À l’initiative de « Vol Libre Magazine » une réunion à été programmée en 1980, quelque part vers Macon, pour regrouper les adeptes du vol motorisé. Dans les hurlements d’une assistance libertaire complètement déjanté, on a pu discerner qu’il fallait se regrouper et s’organiser sous forme de Fédération. Il fallait trouver quelqu’un qui s’en charge. Il n’y a pas eu d’élection, René Coulomb a gueulé, encore plus fort que d’habitude, « Dreyer ». J’étais ennuyé car mon entreprise me prenait beaucoup de temps tout en reconnaissant que j’étais le seul de l’assistance qui avait à la fois les qualifications de pilote IFR avion et hélicoptère, l’intendance et les moyens de créer une Fédération.
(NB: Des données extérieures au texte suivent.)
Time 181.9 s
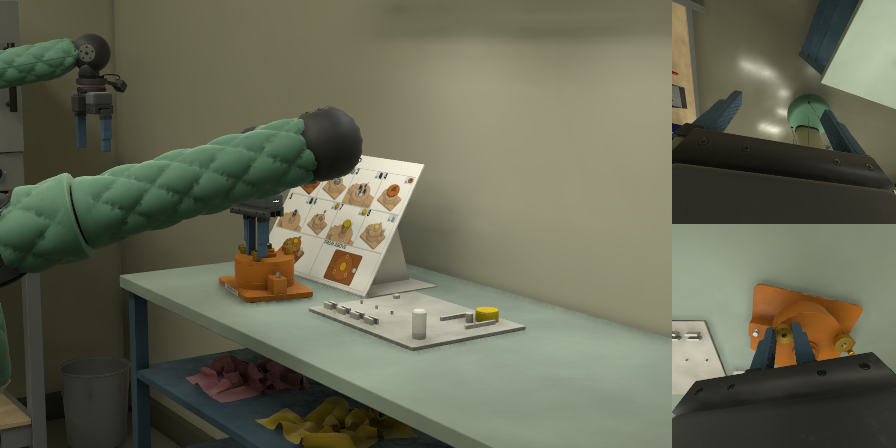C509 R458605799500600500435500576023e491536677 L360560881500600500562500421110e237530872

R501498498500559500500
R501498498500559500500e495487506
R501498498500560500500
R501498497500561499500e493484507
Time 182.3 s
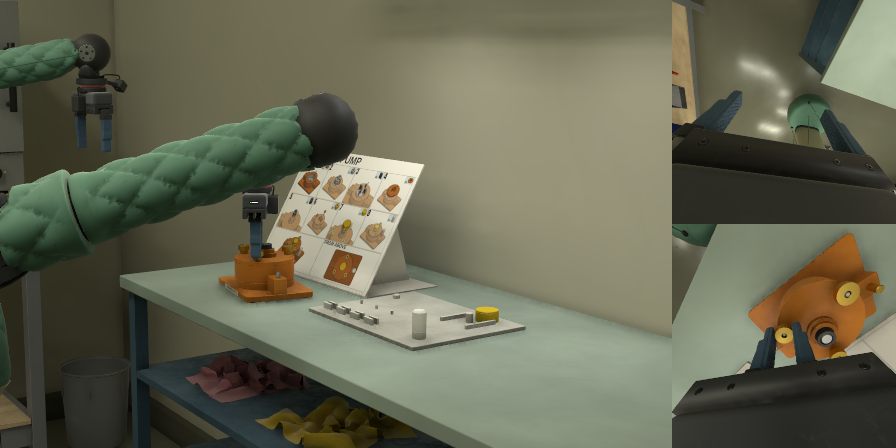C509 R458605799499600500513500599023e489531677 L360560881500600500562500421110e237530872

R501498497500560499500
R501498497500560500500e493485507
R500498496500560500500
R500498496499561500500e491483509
Nous avons décidé de nous réunir une autre fois en une sorte d’Assemblée Générale pour écrire les statuts. Rien que le choix du nom a pris une journée, toute l’assistance hurlait, personne n’était d’accord. Si le nom « Fédération Française de Planeurs Ultra Léger Motorisé » a eu un accouchement difficile, il a eu le mérite de rendre célèbre sa contraction « Ultra léger Motorisé ». La Fédération a donc été crée et l’adresse de son siège social a été longtemps celle de mes bureaux : chemin de la Folie à Montfavet, tout un programme quand j’allais à la DGAC …….Nous étions près de l’asile et un jour un représentant de la DGAC avec qui j’avais rendez-vous s’est trompé et s’est retrouvé dans l’asile !
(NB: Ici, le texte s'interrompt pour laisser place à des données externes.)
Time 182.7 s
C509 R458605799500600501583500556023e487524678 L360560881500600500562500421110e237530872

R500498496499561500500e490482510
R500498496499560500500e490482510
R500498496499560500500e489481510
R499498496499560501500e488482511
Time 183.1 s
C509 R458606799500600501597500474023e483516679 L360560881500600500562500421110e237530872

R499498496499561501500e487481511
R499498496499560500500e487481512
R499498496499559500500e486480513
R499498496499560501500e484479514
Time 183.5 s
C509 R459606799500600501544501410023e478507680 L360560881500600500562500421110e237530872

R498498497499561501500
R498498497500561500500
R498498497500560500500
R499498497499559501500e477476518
La mise en place d’une réglementation qui satisfasse pilotes, instructeurs et DGAC a été difficile. Il y avait la chapelle des pendulaires et la chapelle des 3 axes (qui souvent a cette époque n’avait aucun axe vraiment défini !). La chapelle des « faibles charges alaires, faible puissance qui pouvait se poser de partout », mais qui ne pouvait pas redecoller sans finir dans un arbre ou une clôture et la chapelle des « augmentons la charge alaire pour avoir plus de défenses et pour pouvoir voyager » mais qui ne pouvait aller bien loin car les moteurs rendaient l’âme au bout d’une heure à cette époque. Les vieux « chibanis », inventeurs de ce type de vol, gueulaient très fort et refusaient de se soumettre aux tests pour devenir instructeurs. Il y avait ceux qui volaient pour le plaisir et ceux qui voulaient êtres rémunérés et en faire un métier.
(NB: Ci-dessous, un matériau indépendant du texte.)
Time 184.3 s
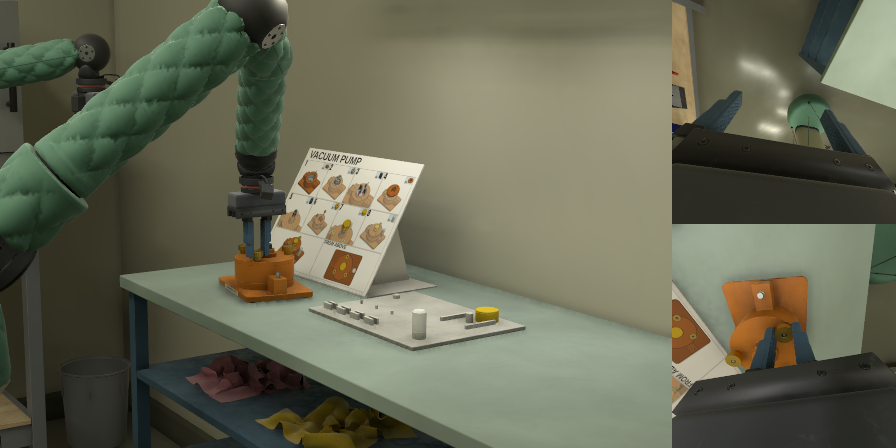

Heureusement je volais dans toutes les chapelles ce qui me permettait de trouver un consensus. Les conseils d’administrations étaient l’occasion pour tous de faire des vocalises sur le mode hurlement. Le pugilat n’était jamais loin tellement les pilotes étaient passionnés. Tout le monde avait un œil sur nous, la FNA qui nous méprisait au début a essayé de nous bouffer. La réglementation très libérale que nous avions réussie à obtenir grâce à la compréhension de la DGAC faisait des envieux …. Chaque fois qu’il y avait un accident, il fallait que je fournisse des explications à la DGAC. Difficile d’expliquer pourquoi un type avec son ULM remontait les ailes de vol libre en les accrochant en vol avec un grappin !
Notre agrément-jeunesse et sport a été obtenu de justesse, un malheureux accident de biplace au départ du tour de France a failli le remettre en cause et la pétulante ministre de la Jeunesse et des Sports de l’époque, que j’avais fait voler devant les caméras, s’est fait réprimander en Conseil des ministres.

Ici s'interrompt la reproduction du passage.